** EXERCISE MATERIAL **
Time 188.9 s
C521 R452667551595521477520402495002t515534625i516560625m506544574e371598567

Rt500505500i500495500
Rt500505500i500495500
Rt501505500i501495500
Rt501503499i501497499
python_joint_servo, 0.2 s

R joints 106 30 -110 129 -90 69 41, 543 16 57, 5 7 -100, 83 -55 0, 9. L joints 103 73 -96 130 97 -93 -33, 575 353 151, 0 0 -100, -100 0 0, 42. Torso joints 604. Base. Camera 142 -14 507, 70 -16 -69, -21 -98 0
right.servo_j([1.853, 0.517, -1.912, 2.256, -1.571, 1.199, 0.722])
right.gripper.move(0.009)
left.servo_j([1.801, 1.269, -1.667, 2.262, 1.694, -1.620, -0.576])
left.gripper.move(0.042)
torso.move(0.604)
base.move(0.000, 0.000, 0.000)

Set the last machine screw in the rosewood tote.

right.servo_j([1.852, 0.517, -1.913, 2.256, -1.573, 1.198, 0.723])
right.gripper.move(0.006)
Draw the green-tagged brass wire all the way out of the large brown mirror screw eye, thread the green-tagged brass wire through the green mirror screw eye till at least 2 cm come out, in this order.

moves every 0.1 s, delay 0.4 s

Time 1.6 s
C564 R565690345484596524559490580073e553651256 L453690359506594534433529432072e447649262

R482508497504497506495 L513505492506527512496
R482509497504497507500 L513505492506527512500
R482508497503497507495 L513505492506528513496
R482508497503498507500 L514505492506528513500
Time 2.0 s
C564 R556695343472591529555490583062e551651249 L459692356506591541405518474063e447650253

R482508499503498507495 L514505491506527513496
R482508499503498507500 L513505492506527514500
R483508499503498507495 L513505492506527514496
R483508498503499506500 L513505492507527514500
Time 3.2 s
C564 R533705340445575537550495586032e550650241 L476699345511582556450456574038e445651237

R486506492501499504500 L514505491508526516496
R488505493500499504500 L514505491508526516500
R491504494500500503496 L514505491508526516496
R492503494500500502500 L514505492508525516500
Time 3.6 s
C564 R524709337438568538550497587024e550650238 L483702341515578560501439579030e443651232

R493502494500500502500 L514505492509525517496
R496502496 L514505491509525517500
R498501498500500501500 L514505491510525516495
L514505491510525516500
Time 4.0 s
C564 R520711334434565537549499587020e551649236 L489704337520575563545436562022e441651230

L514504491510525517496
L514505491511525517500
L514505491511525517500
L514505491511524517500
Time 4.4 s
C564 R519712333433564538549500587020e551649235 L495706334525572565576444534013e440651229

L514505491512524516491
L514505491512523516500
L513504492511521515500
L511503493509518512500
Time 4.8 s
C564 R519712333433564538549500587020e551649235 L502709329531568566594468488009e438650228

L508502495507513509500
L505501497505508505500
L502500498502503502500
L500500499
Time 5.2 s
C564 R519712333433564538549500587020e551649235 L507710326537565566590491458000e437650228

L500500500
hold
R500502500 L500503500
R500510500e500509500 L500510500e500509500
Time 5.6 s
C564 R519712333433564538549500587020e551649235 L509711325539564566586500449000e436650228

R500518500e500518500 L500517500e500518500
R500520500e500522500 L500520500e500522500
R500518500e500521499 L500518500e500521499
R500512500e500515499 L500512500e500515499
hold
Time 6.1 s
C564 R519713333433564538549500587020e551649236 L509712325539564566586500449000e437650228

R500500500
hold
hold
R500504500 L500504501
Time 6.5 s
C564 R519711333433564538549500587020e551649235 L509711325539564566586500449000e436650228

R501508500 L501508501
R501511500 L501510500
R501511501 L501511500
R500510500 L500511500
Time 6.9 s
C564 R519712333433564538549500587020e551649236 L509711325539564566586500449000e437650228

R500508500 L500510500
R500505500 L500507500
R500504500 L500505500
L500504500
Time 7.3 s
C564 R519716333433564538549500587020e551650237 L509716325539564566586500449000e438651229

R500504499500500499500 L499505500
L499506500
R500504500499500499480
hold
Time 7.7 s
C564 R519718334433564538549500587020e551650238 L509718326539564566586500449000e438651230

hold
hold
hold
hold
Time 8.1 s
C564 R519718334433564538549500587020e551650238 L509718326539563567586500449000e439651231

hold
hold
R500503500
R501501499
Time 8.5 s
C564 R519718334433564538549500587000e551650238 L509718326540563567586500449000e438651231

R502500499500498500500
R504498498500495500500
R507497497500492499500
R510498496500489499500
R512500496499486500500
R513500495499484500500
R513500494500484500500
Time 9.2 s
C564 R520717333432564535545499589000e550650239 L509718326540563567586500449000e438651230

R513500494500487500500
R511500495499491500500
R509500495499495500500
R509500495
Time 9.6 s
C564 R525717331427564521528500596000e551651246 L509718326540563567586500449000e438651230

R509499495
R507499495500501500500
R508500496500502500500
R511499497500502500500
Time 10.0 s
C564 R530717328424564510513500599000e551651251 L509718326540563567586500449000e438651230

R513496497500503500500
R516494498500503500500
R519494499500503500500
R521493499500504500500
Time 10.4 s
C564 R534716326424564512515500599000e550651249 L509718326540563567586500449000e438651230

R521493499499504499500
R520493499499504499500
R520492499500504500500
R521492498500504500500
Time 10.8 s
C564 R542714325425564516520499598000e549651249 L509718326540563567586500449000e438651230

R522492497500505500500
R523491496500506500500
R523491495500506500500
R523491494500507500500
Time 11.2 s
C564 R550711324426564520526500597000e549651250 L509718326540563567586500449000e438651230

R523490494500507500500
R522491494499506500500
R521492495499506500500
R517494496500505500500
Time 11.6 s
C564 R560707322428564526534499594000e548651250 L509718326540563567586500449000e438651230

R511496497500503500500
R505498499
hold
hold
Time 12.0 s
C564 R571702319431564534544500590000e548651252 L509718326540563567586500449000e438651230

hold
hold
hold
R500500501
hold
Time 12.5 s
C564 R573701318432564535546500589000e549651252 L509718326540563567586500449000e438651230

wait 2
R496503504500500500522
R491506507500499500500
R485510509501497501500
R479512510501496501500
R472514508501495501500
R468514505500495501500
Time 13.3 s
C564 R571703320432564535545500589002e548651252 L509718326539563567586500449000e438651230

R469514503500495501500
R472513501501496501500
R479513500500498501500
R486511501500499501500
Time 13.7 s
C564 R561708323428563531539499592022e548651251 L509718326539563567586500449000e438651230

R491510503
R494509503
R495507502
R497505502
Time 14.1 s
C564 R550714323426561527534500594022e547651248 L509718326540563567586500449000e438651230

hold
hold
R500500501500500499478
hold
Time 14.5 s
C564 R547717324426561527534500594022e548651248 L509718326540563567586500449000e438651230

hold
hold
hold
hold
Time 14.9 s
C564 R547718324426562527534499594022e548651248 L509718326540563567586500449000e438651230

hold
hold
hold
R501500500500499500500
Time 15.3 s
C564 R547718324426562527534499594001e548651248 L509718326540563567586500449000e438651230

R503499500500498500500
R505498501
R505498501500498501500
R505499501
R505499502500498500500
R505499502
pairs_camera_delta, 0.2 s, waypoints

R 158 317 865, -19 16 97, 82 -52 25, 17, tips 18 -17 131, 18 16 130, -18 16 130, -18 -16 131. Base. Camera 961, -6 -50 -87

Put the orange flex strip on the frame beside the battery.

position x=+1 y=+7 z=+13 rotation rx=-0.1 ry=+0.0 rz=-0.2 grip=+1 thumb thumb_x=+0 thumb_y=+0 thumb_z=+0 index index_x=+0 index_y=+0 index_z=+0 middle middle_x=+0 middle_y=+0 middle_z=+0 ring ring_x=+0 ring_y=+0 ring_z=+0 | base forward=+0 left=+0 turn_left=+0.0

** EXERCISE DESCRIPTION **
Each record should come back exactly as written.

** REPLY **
Time 188.9 s
C521 R452667551595521477520402495002t515534625i516560625m506544574e371598567

Rt500505500i500495500
Rt500505500i500495500
Rt501505500i501495500
Rt501503499i501497499
python_joint_servo, 0.2 s

R joints 106 30 -110 129 -90 69 41, 543 16 57, 5 7 -100, 83 -55 0, 9. L joints 103 73 -96 130 97 -93 -33, 575 353 151, 0 0 -100, -100 0 0, 42. Torso joints 604. Base. Camera 142 -14 507, 70 -16 -69, -21 -98 0
right.servo_j([1.853, 0.517, -1.912, 2.256, -1.571, 1.199, 0.722])
right.gripper.move(0.009)
left.servo_j([1.801, 1.269, -1.667, 2.262, 1.694, -1.620, -0.576])
left.gripper.move(0.042)
torso.move(0.604)
base.move(0.000, 0.000, 0.000)

Set the last machine screw in the rosewood tote.

right.servo_j([1.852, 0.517, -1.913, 2.256, -1.573, 1.198, 0.723])
right.gripper.move(0.006)
Draw the green-tagged brass wire all the way out of the large brown mirror screw eye, thread the green-tagged brass wire through the green mirror screw eye till at least 2 cm come out, in this order.

moves every 0.1 s, delay 0.4 s

Time 1.6 s
C564 R565690345484596524559490580073e553651256 L453690359506594534433529432072e447649262

R482508497504497506495 L513505492506527512496
R482509497504497507500 L513505492506527512500
R482508497503497507495 L513505492506528513496
R482508497503498507500 L514505492506528513500
Time 2.0 s
C564 R556695343472591529555490583062e551651249 L459692356506591541405518474063e447650253

R482508499503498507495 L514505491506527513496
R482508499503498507500 L513505492506527514500
R483508499503498507495 L513505492506527514496
R483508498503499506500 L513505492507527514500
Time 3.2 s
C564 R533705340445575537550495586032e550650241 L476699345511582556450456574038e445651237

R486506492501499504500 L514505491508526516496
R488505493500499504500 L514505491508526516500
R491504494500500503496 L514505491508526516496
R492503494500500502500 L514505492508525516500
Time 3.6 s
C564 R524709337438568538550497587024e550650238 L483702341515578560501439579030e443651232

R493502494500500502500 L514505492509525517496
R496502496 L514505491509525517500
R498501498500500501500 L514505491510525516495
L514505491510525516500
Time 4.0 s
C564 R520711334434565537549499587020e551649236 L489704337520575563545436562022e441651230

L514504491510525517496
L514505491511525517500
L514505491511525517500
L514505491511524517500
Time 4.4 s
C564 R519712333433564538549500587020e551649235 L495706334525572565576444534013e440651229

L514505491512524516491
L514505491512523516500
L513504492511521515500
L511503493509518512500
Time 4.8 s
C564 R519712333433564538549500587020e551649235 L502709329531568566594468488009e438650228

L508502495507513509500
L505501497505508505500
L502500498502503502500
L500500499
Time 5.2 s
C564 R519712333433564538549500587020e551649235 L507710326537565566590491458000e437650228

L500500500
hold
R500502500 L500503500
R500510500e500509500 L500510500e500509500
Time 5.6 s
C564 R519712333433564538549500587020e551649235 L509711325539564566586500449000e436650228

R500518500e500518500 L500517500e500518500
R500520500e500522500 L500520500e500522500
R500518500e500521499 L500518500e500521499
R500512500e500515499 L500512500e500515499
hold
Time 6.1 s
C564 R519713333433564538549500587020e551649236 L509712325539564566586500449000e437650228

R500500500
hold
hold
R500504500 L500504501
Time 6.5 s
C564 R519711333433564538549500587020e551649235 L509711325539564566586500449000e436650228

R501508500 L501508501
R501511500 L501510500
R501511501 L501511500
R500510500 L500511500
Time 6.9 s
C564 R519712333433564538549500587020e551649236 L509711325539564566586500449000e437650228

R500508500 L500510500
R500505500 L500507500
R500504500 L500505500
L500504500
Time 7.3 s
C564 R519716333433564538549500587020e551650237 L509716325539564566586500449000e438651229

R500504499500500499500 L499505500
L499506500
R500504500499500499480
hold
Time 7.7 s
C564 R519718334433564538549500587020e551650238 L509718326539564566586500449000e438651230

hold
hold
hold
hold
Time 8.1 s
C564 R519718334433564538549500587020e551650238 L509718326539563567586500449000e439651231

hold
hold
R500503500
R501501499
Time 8.5 s
C564 R519718334433564538549500587000e551650238 L509718326540563567586500449000e438651231

R502500499500498500500
R504498498500495500500
R507497497500492499500
R510498496500489499500
R512500496499486500500
R513500495499484500500
R513500494500484500500
Time 9.2 s
C564 R520717333432564535545499589000e550650239 L509718326540563567586500449000e438651230

R513500494500487500500
R511500495499491500500
R509500495499495500500
R509500495
Time 9.6 s
C564 R525717331427564521528500596000e551651246 L509718326540563567586500449000e438651230

R509499495
R507499495500501500500
R508500496500502500500
R511499497500502500500
Time 10.0 s
C564 R530717328424564510513500599000e551651251 L509718326540563567586500449000e438651230

R513496497500503500500
R516494498500503500500
R519494499500503500500
R521493499500504500500
Time 10.4 s
C564 R534716326424564512515500599000e550651249 L509718326540563567586500449000e438651230

R521493499499504499500
R520493499499504499500
R520492499500504500500
R521492498500504500500
Time 10.8 s
C564 R542714325425564516520499598000e549651249 L509718326540563567586500449000e438651230

R522492497500505500500
R523491496500506500500
R523491495500506500500
R523491494500507500500
Time 11.2 s
C564 R550711324426564520526500597000e549651250 L509718326540563567586500449000e438651230

R523490494500507500500
R522491494499506500500
R521492495499506500500
R517494496500505500500
Time 11.6 s
C564 R560707322428564526534499594000e548651250 L509718326540563567586500449000e438651230

R511496497500503500500
R505498499
hold
hold
Time 12.0 s
C564 R571702319431564534544500590000e548651252 L509718326540563567586500449000e438651230

hold
hold
hold
R500500501
hold
Time 12.5 s
C564 R573701318432564535546500589000e549651252 L509718326540563567586500449000e438651230

wait 2
R496503504500500500522
R491506507500499500500
R485510509501497501500
R479512510501496501500
R472514508501495501500
R468514505500495501500
Time 13.3 s
C564 R571703320432564535545500589002e548651252 L509718326539563567586500449000e438651230

R469514503500495501500
R472513501501496501500
R479513500500498501500
R486511501500499501500
Time 13.7 s
C564 R561708323428563531539499592022e548651251 L509718326539563567586500449000e438651230

R491510503
R494509503
R495507502
R497505502
Time 14.1 s
C564 R550714323426561527534500594022e547651248 L509718326540563567586500449000e438651230

hold
hold
R500500501500500499478
hold
Time 14.5 s
C564 R547717324426561527534500594022e548651248 L509718326540563567586500449000e438651230

hold
hold
hold
hold
Time 14.9 s
C564 R547718324426562527534499594022e548651248 L509718326540563567586500449000e438651230

hold
hold
hold
R501500500500499500500
Time 15.3 s
C564 R547718324426562527534499594001e548651248 L509718326540563567586500449000e438651230

R503499500500498500500
R505498501
R505498501500498501500
R505499501
R505499502500498500500
R505499502
pairs_camera_delta, 0.2 s, waypoints

R 158 317 865, -19 16 97, 82 -52 25, 17, tips 18 -17 131, 18 16 130, -18 16 130, -18 -16 131. Base. Camera 961, -6 -50 -87

Put the orange flex strip on the frame beside the battery.

position x=+1 y=+7 z=+13 rotation rx=-0.1 ry=+0.0 rz=-0.2 grip=+1 thumb thumb_x=+0 thumb_y=+0 thumb_z=+0 index index_x=+0 index_y=+0 index_z=+0 middle middle_x=+0 middle_y=+0 middle_z=+0 ring ring_x=+0 ring_y=+0 ring_z=+0 | base forward=+0 left=+0 turn_left=+0.0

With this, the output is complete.